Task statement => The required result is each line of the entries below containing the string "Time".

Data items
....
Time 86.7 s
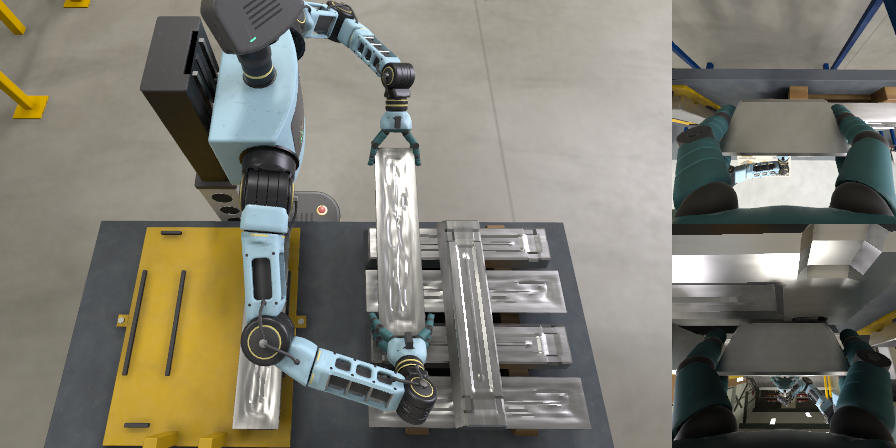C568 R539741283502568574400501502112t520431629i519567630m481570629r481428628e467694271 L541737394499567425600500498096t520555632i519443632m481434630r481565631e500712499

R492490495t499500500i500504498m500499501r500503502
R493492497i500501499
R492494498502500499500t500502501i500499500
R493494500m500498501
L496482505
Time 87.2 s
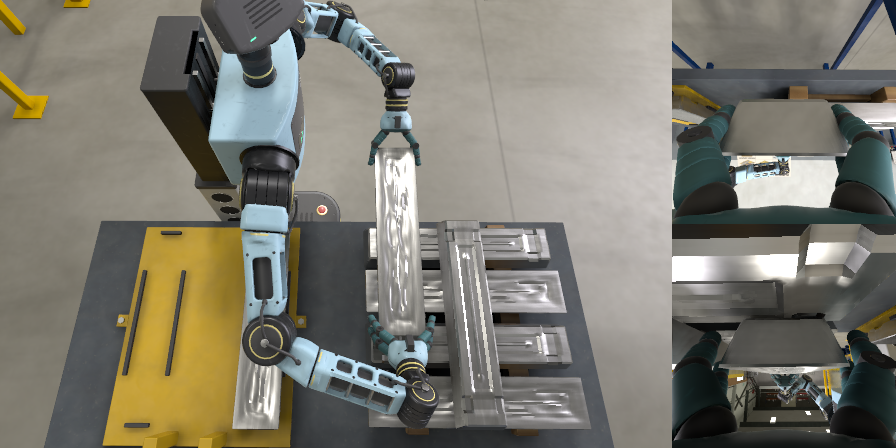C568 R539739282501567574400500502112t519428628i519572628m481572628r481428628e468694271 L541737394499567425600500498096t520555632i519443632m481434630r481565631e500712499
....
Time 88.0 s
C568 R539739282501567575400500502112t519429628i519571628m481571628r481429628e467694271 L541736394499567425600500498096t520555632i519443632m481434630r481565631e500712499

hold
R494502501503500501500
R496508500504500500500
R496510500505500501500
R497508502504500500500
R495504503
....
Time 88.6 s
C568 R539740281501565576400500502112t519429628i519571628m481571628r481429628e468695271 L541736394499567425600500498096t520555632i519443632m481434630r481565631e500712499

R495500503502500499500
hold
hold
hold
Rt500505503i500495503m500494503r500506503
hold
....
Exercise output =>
Time 86.7 s
Time 87.2 s
Time 88.0 s
Time 88.6 s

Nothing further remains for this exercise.